El régimen, de perfil

¿Qué hereda el país que sobreviene a la muerte de Chávez? Tan sólo en términos económicos: la inflación más alta del mundo; una tasa de cambio y reservas internacionales en caída libre; unas importaciones que, a pesar de haberse quintuplicado desde 2003, no logran paliar el desabastecimiento crónico (alimentos, medicinas, etc.); una producción petrolera en descenso y un endeudamiento exacerbado  —según el analista Moisés Naim, en 2007 no llegaba a 30.000 millones de dólares y hoy excede los 200.000 millones— .
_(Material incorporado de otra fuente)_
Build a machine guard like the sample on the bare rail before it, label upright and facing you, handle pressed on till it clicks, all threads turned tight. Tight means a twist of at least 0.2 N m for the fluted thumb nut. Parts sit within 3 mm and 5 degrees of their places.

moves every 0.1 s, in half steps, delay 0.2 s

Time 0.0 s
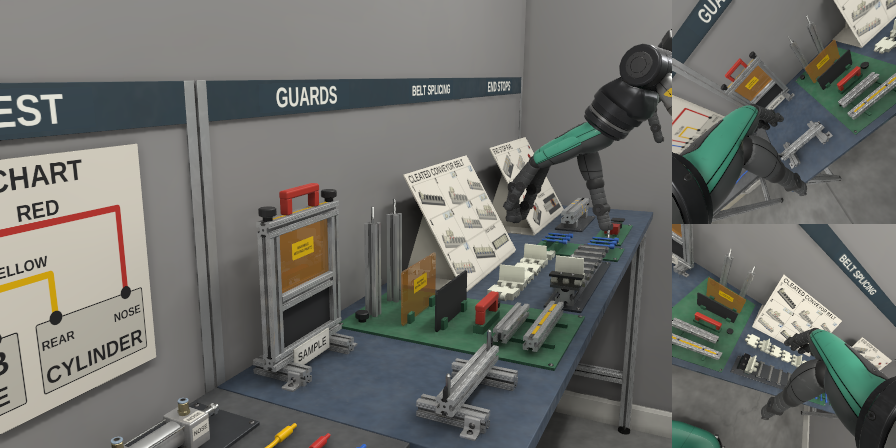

A eso se suma un clima de inseguridad que azota a los venezolanos. En 2012, 21.692 personas murieron a causa del hampa y la delincuencia, es decir, una media de 60 asesinados por día, según cifras aportadas por el Observatorio Venezolano de la Violencia. No existen cifras certificadas por el Gobierno porque, desde hace nueve años, rige en Venezuela la prohibición de difundir información oficial sobre la criminalidad y la violencia.

A este panorama hay que añadir un –cada vez más profundo- recorte de las libertades civiles, así como una amenaza constante a la libertad de expresión e información. Hugo Chávez cerró, hace ya siete años, Radio Caracas Televisión, la estación más antigua del país. Utilizó para ello la llamada Ley Resorte, que limitaba –y limita- el desarrollo de la prensa independiente a través de procedimientos legales y multas multimillonarias. Tan sólo en 2012, el gobierno venezolano revocó la licencia de emisión a cerca de 20 estaciones de radio críticas con el Gobierno de Hugo Chávez.

Hasta el año 2012, en Venezuela existían más de 150 presos políticos y 80 exilados, una cifra que ha descendido tras la excarcelación autorizada por el Gobierno de Hugo Chávez, entonces en plena campaña electoral, pero que sigue teniendo casos emblemáticos, entre ellos Iván Simonovis, al cual no se le concedió la libertad por motivos humanitarios, y la jueza María Lourdes Afiuni, por quien Noam Chomsky escribió una carta a Chávez criticando su detención y pidiendo su liberación.

Del otro lado de la balanza, Chávez deja un país dependiente de políticas asistencialistas basadas en el gasto público: el desempleo ha descendido del 14,5% al 7,6% a través de un sistema de programas de empleo promovidos oficialmente -y en el que es imposible contabilizar el peso de la economía informal- y un índice Gini -que mide la diferencia de ingresos entre los más ricos y los más pobres- de un 0,41%, una cifra mucho menor al de países con economías emergentes como Brasil pero que, contrastado con los niveles de violencia social, transparenta una sociedad intervenida por la mano del Estado y dependiente de los ingresos petroleros.